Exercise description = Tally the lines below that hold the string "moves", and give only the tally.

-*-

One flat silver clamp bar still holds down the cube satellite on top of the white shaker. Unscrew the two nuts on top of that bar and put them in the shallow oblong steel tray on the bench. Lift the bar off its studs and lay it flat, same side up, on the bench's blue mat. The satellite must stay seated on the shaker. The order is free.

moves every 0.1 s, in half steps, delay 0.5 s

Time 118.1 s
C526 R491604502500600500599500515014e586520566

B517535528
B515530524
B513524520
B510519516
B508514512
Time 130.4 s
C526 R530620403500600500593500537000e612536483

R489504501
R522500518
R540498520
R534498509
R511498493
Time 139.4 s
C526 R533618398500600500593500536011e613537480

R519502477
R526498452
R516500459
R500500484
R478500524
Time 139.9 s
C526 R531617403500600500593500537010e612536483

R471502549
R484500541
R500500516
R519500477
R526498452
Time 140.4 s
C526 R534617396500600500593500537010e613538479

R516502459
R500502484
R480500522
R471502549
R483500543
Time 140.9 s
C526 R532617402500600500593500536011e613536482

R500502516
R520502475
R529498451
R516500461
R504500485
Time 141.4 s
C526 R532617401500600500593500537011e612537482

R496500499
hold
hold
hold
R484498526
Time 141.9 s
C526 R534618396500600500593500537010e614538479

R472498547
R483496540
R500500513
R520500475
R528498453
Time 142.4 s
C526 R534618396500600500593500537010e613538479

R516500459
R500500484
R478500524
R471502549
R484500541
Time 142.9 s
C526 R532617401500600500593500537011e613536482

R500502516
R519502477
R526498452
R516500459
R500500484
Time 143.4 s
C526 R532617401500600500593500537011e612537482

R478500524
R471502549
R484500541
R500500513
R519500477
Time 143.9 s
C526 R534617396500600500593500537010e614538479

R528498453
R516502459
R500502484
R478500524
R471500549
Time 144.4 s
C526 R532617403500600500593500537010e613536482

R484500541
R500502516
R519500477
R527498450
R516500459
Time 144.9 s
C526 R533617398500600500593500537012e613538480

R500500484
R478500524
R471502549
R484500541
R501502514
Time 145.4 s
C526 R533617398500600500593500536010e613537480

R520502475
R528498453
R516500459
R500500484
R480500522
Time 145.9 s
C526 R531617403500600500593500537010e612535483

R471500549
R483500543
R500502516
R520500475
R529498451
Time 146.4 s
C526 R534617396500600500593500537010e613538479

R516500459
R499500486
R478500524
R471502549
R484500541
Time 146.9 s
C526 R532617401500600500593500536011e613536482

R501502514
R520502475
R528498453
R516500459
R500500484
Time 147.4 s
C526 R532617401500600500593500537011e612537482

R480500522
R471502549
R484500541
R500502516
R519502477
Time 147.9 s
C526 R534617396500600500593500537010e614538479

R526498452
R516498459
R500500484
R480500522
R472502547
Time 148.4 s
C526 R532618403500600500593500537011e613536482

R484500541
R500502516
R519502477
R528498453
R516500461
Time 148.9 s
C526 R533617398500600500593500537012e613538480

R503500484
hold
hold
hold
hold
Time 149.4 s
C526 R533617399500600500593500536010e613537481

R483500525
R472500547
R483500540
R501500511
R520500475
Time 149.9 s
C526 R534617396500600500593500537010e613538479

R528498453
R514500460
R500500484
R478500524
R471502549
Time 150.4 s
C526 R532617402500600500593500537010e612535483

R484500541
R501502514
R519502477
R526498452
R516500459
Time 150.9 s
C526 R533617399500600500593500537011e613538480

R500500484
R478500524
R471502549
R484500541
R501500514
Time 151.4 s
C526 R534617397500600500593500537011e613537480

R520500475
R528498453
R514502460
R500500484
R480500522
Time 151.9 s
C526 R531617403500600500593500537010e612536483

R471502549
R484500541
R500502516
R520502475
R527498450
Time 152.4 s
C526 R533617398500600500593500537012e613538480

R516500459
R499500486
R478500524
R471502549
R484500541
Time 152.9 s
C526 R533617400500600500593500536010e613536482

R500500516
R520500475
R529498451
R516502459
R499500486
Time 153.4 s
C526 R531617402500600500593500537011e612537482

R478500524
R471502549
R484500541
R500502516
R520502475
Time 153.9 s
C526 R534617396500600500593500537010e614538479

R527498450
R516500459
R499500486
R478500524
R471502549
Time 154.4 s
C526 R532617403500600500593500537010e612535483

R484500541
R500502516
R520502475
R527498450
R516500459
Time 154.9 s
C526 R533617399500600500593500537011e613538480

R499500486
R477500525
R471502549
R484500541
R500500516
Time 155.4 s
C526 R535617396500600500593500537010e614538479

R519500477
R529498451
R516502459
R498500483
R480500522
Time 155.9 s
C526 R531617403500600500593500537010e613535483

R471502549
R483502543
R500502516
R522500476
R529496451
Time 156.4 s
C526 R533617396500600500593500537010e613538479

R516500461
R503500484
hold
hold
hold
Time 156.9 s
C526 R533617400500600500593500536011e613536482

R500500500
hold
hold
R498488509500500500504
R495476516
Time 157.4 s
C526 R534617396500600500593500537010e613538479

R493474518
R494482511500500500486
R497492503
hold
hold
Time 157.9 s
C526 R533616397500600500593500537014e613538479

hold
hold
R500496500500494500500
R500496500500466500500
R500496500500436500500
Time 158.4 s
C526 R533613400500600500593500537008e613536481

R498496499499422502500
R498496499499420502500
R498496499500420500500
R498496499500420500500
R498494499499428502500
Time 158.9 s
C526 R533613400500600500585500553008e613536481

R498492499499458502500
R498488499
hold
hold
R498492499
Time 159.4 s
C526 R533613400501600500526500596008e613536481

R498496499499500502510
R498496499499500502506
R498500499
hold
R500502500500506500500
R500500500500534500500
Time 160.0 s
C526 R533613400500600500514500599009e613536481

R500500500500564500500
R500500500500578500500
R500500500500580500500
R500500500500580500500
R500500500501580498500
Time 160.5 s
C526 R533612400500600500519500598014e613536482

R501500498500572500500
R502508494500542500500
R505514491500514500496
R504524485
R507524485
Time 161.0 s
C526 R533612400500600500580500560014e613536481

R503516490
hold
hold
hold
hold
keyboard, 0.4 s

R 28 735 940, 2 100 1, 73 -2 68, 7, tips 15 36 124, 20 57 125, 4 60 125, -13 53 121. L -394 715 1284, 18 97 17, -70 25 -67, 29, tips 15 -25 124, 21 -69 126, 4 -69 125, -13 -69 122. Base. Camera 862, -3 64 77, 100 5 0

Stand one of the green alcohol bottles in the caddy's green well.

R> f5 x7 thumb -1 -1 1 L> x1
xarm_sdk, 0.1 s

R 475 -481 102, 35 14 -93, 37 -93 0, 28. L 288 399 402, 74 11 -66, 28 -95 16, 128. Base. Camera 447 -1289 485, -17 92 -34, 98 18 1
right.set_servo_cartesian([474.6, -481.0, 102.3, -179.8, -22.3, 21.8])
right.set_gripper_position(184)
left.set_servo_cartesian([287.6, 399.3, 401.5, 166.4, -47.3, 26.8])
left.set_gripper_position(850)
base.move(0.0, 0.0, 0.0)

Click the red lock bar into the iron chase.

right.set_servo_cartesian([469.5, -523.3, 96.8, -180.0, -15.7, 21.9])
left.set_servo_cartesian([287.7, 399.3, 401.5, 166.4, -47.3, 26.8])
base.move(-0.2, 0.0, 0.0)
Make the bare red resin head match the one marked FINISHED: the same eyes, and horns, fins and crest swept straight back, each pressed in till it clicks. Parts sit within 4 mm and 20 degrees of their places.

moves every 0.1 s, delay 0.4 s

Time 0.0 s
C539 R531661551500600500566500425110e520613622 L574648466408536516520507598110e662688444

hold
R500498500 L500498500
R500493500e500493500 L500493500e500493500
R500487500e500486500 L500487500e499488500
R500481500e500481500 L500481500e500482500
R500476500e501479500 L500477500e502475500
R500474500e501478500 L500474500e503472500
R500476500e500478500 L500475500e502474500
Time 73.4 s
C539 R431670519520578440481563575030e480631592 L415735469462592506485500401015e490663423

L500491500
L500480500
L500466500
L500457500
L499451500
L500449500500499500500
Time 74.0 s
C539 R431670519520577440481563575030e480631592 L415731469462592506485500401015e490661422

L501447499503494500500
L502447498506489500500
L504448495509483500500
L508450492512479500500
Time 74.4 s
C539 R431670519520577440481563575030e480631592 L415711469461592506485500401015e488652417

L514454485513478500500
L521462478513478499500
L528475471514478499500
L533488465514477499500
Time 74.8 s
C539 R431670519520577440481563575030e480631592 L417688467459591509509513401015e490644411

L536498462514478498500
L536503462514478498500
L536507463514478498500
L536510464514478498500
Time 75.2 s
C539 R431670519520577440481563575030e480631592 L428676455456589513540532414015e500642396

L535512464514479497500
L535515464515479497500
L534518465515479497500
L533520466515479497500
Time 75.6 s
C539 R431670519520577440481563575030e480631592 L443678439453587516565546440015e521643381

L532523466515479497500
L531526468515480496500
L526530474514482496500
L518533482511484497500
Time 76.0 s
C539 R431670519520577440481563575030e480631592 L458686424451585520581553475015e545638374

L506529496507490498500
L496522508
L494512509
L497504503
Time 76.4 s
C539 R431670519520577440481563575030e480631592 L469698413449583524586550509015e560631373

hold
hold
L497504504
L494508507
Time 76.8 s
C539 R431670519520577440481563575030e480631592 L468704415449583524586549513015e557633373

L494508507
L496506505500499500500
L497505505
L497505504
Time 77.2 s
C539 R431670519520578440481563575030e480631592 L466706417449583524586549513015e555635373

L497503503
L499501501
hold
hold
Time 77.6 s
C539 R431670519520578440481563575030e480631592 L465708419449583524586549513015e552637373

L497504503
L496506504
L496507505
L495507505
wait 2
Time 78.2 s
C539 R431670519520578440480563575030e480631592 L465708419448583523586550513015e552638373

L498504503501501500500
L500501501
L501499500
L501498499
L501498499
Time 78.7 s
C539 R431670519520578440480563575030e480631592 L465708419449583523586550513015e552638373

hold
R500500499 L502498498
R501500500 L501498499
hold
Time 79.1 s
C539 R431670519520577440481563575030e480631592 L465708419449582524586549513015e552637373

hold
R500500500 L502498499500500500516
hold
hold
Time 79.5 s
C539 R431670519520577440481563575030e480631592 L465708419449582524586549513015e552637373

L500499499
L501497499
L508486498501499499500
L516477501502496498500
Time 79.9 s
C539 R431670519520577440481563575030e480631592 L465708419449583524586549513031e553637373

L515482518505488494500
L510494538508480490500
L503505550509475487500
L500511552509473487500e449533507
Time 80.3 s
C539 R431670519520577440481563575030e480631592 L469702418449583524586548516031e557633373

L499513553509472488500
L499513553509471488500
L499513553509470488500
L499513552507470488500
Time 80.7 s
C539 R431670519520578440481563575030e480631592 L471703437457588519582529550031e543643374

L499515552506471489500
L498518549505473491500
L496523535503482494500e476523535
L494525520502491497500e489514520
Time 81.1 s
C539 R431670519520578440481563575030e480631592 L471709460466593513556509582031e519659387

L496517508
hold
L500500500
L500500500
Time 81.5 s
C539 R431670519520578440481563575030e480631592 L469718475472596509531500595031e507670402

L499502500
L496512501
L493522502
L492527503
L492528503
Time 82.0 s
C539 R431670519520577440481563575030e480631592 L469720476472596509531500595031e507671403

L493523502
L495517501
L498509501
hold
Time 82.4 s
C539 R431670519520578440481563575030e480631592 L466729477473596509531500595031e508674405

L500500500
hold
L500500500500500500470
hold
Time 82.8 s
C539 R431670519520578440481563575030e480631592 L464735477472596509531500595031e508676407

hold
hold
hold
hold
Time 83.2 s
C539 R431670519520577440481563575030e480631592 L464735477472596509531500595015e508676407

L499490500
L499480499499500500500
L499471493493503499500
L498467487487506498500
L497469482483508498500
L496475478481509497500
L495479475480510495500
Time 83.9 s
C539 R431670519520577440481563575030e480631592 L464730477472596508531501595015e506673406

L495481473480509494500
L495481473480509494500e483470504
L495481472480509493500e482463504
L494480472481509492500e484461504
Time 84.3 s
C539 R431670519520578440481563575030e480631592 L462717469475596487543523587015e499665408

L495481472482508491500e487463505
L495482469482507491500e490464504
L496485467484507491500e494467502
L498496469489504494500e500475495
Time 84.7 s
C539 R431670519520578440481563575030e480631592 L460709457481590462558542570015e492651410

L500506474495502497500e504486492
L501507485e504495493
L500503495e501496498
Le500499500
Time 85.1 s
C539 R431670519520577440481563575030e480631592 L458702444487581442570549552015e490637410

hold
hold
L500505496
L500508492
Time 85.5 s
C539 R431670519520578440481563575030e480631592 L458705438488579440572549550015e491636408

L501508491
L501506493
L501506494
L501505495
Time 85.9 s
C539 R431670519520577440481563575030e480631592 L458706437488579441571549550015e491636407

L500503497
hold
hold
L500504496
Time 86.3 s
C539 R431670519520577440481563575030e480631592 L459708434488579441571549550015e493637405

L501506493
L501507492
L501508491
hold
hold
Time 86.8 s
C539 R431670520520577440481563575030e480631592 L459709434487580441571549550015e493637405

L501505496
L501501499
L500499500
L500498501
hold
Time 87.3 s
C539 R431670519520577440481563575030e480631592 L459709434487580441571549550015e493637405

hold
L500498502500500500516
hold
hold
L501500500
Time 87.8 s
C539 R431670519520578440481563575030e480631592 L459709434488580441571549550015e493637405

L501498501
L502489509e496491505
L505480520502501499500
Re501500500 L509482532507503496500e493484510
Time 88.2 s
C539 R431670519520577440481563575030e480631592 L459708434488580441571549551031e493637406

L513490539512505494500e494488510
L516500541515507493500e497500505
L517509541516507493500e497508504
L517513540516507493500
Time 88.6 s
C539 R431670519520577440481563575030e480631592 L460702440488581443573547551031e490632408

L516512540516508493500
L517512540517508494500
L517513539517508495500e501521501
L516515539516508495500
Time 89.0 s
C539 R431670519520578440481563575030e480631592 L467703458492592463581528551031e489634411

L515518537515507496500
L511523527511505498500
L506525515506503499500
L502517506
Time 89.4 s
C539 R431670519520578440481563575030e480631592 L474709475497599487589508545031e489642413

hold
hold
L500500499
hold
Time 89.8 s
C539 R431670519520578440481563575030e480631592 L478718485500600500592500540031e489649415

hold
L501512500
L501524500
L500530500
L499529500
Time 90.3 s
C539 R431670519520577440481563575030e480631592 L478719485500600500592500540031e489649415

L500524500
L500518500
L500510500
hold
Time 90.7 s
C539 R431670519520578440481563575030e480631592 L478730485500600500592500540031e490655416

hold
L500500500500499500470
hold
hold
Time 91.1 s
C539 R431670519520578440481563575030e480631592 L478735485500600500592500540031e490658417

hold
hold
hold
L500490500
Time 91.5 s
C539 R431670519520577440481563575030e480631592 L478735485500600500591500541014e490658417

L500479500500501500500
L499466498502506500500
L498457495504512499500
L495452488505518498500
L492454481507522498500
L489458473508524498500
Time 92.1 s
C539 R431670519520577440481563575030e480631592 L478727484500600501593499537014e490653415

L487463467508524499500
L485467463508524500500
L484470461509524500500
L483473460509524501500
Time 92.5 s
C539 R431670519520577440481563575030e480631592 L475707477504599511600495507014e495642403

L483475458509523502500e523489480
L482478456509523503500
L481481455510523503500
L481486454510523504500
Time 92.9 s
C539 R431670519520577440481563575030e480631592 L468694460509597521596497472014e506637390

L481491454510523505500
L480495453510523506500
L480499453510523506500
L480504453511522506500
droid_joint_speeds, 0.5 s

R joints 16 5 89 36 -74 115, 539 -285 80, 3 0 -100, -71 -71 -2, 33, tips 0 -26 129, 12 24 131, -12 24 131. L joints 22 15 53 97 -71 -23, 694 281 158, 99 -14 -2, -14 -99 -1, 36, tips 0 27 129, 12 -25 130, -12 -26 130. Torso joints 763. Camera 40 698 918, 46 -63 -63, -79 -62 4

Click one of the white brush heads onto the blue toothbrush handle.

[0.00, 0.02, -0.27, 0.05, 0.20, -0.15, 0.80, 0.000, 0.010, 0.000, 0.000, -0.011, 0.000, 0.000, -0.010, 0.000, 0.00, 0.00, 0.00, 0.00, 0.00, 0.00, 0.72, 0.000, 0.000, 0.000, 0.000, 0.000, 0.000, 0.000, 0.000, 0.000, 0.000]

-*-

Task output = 2